Benchmark announces earnings
Published 12:44 pm Wednesday, November 15, 2017
Benchmark Bankshares, Inc. (BMBN), the Kenbridge-based holding company for Benchmark Community Bank, announced earnings of $1,979,037, or $0.38 per share, for the third quarter of 2017. This compares to $1,734,759, or $0.34 per share, for the third quarter of 2016. Net income through the first nine months of the year amounted to $5,432,293, or $1.05 per share, up from the $4,991,235, or $0.97 per share, reported through the first nine months of 2016.
Return on average equity of 10.93% and return on average assets of 1.28% year-to-date increased from 10.65% and 1.25%, respectively, reported for the first nine months of last year. Both ratios remain strong and are very competitive within the banking industry.

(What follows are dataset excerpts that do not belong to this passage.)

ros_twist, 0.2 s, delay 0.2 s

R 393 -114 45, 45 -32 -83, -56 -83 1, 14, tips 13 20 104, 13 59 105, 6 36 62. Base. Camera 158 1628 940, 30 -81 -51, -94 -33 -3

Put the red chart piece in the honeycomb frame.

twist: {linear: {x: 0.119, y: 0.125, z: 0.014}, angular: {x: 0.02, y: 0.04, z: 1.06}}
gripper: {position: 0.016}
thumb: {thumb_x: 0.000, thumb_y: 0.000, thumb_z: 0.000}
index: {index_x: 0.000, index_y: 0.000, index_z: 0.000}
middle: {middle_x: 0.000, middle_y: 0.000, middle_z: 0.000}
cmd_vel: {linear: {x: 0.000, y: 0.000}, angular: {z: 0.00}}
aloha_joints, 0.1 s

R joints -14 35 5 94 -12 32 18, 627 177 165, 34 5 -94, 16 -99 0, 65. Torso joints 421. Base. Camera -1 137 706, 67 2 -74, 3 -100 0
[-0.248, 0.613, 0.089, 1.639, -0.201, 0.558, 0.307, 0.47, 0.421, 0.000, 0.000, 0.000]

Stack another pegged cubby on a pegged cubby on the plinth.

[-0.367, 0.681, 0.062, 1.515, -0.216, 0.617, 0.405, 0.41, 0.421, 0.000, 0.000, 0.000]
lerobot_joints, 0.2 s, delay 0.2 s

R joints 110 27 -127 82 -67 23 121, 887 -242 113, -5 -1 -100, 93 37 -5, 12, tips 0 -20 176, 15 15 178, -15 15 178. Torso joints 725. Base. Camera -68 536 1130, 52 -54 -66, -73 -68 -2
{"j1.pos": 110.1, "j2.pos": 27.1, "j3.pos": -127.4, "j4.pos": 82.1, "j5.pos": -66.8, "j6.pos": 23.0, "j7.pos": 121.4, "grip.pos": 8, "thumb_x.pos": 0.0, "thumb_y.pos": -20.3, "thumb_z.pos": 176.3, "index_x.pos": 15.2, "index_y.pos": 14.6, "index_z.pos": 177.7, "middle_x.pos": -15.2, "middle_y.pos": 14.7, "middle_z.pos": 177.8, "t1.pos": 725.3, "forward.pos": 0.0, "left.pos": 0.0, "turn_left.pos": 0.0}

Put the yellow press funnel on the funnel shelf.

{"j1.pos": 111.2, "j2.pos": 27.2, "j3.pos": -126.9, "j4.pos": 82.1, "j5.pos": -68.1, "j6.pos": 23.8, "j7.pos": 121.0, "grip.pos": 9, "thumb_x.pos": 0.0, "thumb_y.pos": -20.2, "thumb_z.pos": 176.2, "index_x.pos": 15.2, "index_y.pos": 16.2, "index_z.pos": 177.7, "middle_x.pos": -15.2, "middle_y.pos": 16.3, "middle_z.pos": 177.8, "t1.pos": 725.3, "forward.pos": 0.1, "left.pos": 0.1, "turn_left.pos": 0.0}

Loan demand remains strong, as evidenced by the $18.2 million growth in loans over the past nine months. Despite several increases to the prime rate by the Federal Reserve, overall interest rates continue to remain low. The bank’s yield on loans actually declined from 5.36% to 5.30% through the first nine months of the year; however, the increase in loan volume drove the bank’s interest and fee income up by $839 thousand through the first nine months of the year.
Total deposits of $491.9 million are down from $500.7 million as of December 31, 2016. Despite an $8.9 million increase in non-interest bearing checking accounts this year, interest-bearing checking accounts are down $13.6 million. This decline is due to a normal fluctuation in municipal checking accounts, and management expects this number to increase during the fourth quarter as these municipalities collect year-end taxes. Money market checking accounts, in combination with savings accounts, have increased by $8.9 million year-to-date while time deposits are down $12.9 million. The current 0.38% cost of deposits is down from 0.46% last September, reducing year-to-date AAQA interest expense from $1.6 million to $1.4 million through the first nine months of the year. Overall, the bank’s net interest margin has increased from 4.49% to 4.54% when comparing the first nine months of 2017 to the same period last year.